The new crown epidemic spread globally in 2020, international oil prices plummeted, and the benchmark WTI crude oil futures price once fell to negative values. In 2021, as the global economy recovered, the epidemic was under control, inflation expectations continued to rise, and international oil prices also recovered rapidly, and have remained stable at over US$70 per barrel since June.

oil prices have such performance, some market participants believe that in addition to being related to the fundamentals of the crude oil market, it is also related to the recent selling of hedging positions by US shale oil developers.

At the same time, the epidemic in the United States is on the rise. On July 15, the number of new cases in the United States reached 39,014, the highest since mid-May; on July 16, the number further soared, with more than 74,000 new cases per day, setting a new high since mid-April and the highest record in the world that day.

The number of new confirmed cases of the new crown in the United States rose from 11,300 on June 23 to 74,000 on July 16, more than five times in three weeks. In the past week, the number of new cases of new cases of new coronavirus in 50 states in the United States and , Washington, DC, has been increasing, with an average of 26,300 new cases in seven days. That's about 70% higher than last week's seven-day average, with 38 states growing at more than 50%.
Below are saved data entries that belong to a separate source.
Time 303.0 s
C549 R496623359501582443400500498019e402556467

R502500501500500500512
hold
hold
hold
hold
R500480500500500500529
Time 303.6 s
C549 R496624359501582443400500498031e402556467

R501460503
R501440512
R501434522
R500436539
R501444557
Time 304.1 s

Yesterday, OPEC representatives said that significant progress has been made in breaking through the deadlock with UAE . The online ministerial meeting is scheduled to be held at 12 pm local time today (6 pm Beijing time tonight). However, a representative warned that not every minister had confirmed attendance. The delegates said that the ministers of Saudi , Kuwait , UAE and Oman held an online meeting yesterday to discuss the issue. Since the information has not been disclosed, the representatives requested not to be named.
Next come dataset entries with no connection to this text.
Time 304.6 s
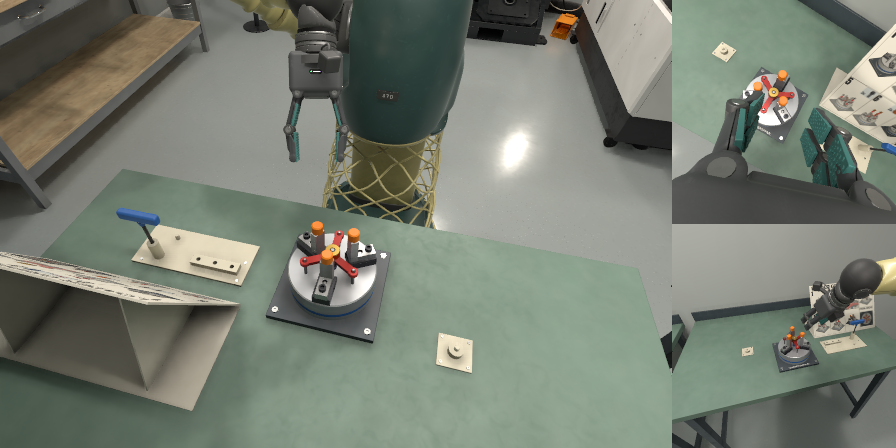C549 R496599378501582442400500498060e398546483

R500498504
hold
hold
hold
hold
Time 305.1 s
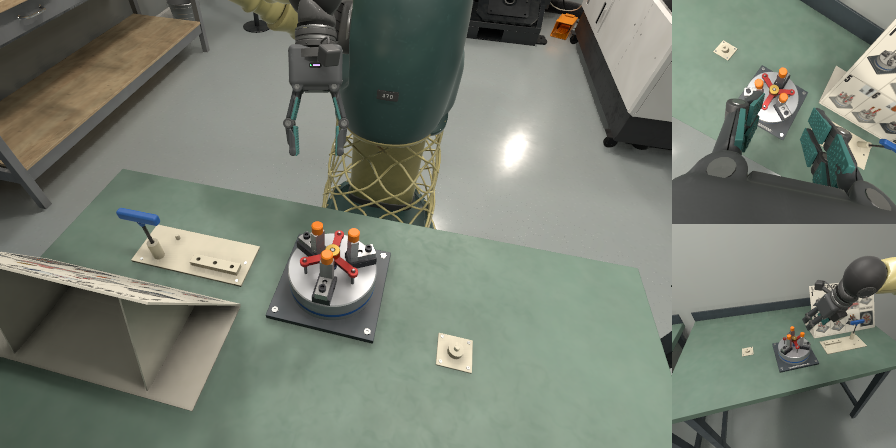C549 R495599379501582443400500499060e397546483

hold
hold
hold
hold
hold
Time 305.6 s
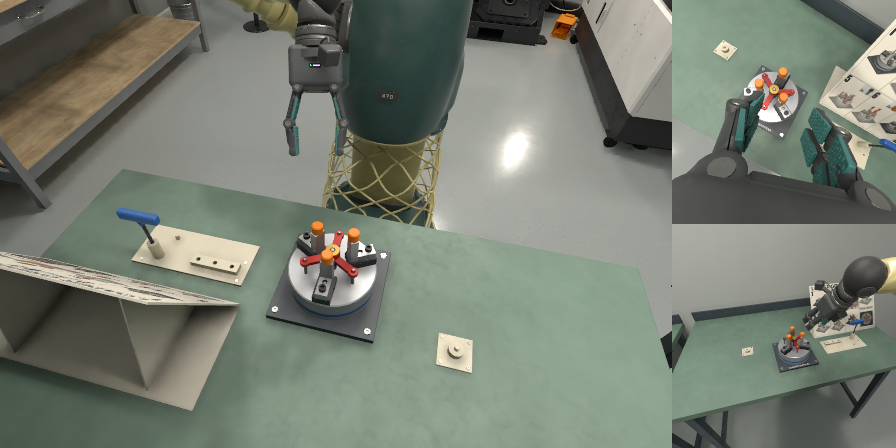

US shale oil developers hedged futures position has lost US$7.5 billion, and may lose US$20 billion in the second half of the year

According to data released by market research firm IHS Markit, since many US shale oil exploiters sold hedging around US$55/barrel this year, as oil prices exceeded US$70/barrel, their hedged futures position has suffered losses of approximately US$7.5 billion in the first half of the year.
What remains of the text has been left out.